Lorenzo S. Malatino, Francesca Mallamaci, Francesco A. Benedetto, Ignazio Bellanuova, Alessandro Cataliotti, Giovanni Tripepi, Carmine Zoccali

Research output: Contribution to journalArticlepeer-review

52 Scopus citations


Hepatocyte growth factor (HGF) is a pleiotropic cytokine involved in tissue protection and repair in the endothelium and various organ systems. The serum concentration of this protein is markedly increased in patients with chronic renal diseases, but the clinical and pathophysiological correlates of this substance in renal failure are scarcely understood.

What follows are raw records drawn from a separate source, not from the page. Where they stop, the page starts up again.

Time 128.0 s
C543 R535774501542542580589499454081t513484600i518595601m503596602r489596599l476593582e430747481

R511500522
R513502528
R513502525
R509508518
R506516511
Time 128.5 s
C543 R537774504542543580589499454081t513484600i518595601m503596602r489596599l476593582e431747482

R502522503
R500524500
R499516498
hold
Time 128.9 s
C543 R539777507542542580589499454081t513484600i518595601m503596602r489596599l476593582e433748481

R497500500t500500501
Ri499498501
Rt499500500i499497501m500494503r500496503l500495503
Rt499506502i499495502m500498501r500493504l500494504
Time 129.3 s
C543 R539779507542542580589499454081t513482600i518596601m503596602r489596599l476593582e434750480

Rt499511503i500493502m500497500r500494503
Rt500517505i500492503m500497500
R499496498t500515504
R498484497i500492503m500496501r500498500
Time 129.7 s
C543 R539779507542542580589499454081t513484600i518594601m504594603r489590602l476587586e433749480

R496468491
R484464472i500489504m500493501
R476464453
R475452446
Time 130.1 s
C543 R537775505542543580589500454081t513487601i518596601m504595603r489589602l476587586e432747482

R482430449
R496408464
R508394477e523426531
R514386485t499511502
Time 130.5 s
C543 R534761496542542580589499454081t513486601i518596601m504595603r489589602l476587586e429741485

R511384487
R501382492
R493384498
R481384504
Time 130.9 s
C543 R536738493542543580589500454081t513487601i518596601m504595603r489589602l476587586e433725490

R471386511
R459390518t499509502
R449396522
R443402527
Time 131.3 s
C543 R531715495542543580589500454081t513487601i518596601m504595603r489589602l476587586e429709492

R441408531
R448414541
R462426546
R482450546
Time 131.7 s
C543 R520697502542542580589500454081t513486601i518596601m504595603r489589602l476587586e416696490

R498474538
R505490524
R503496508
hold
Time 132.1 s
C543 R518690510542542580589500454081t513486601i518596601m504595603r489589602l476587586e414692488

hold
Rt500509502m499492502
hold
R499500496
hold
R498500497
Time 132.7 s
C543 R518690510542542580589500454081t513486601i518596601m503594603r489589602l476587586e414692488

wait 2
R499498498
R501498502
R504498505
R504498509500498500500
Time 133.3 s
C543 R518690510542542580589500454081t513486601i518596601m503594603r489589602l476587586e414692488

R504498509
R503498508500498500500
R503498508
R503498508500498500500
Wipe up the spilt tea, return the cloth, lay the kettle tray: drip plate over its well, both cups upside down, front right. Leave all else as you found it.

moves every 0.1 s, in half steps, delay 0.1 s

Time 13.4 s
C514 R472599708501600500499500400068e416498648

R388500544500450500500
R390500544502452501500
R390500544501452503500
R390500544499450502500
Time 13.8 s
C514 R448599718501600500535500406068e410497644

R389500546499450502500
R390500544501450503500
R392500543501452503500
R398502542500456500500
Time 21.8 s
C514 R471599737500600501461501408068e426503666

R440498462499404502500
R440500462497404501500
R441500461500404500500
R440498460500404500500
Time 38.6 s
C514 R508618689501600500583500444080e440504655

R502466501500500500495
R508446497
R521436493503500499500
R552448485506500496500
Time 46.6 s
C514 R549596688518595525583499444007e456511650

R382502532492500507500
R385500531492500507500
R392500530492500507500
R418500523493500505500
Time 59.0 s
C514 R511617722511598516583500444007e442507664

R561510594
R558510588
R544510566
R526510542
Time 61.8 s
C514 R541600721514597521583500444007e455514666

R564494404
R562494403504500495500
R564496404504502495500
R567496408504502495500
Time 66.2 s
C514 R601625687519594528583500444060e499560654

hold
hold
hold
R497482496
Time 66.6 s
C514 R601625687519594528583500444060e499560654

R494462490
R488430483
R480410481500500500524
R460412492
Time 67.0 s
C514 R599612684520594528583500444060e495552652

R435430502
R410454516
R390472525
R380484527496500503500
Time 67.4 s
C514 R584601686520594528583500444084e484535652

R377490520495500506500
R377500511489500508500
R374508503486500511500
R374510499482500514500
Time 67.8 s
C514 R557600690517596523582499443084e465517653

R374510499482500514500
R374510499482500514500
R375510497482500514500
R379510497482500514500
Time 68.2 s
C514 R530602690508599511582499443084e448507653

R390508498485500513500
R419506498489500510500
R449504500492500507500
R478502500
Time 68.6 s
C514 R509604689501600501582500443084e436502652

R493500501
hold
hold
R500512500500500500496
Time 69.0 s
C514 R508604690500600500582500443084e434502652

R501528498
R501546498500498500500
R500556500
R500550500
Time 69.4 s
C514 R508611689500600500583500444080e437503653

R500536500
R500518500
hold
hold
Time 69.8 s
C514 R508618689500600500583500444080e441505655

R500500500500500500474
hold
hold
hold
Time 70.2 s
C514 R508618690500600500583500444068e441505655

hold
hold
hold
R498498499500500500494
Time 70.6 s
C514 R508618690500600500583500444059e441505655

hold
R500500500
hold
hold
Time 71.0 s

Serum HGF, lipid, albumin, hemoglobin, C-reactive protein (CRP), and immunoglobulin G (IgG) were measured in fasting conditions in a cohort of 244 dialysis patients. In addition, the relationship between HGF and severity of carotid atherosclerosis was studied in a subgroup of 105 patients. The entire cohort was followed up for a median of 31 months (interquartile range, 21 to 34 months). Serum HGF level was directly related to duration of dialysis treatment, CRP level, age, IgG level, and hemoglobin level and inversely related to systolic and diastolic arterial blood pressure. In a multiple regression model, only duration of dialysis treatment (r = 0.38), age (r = 0.26), hemoglobin level (r = 0.17), IgG level (r = 0.15), and CRP level (r = 0.14) were independent correlates of serum HGF level (R = 0.54; P < 0.0001), suggesting that increased levels of serum HGF may be the expression of a chronic inflammatory process. HGF levels were greater in hemodialysis than continuous ambulatory peritoneal dialysis patients, independent of the type of dialysis membrane, and slightly increased in patients seropositive for hepatitis C virus. In the subgroup of patients who underwent echo color Doppler studies, serum HGF level was an independent correlate of intima media thickness (IMT; partial r = 0.23; P = 0.02). In the entire cohort, increased HGF levels predicted shorter survival in a multivariate Cox regression model. These results support the hypothesis that in patients with chronic renal failure, increased serum HGF level is linked to an inflammatory state. The relationships between HGF level and survival and IMT suggest that this cytokine might be a marker of a process that has a major impact in the high mortality and morbidity of the dialysis population. (C) 2000 by the National Kidney Foundation, Inc.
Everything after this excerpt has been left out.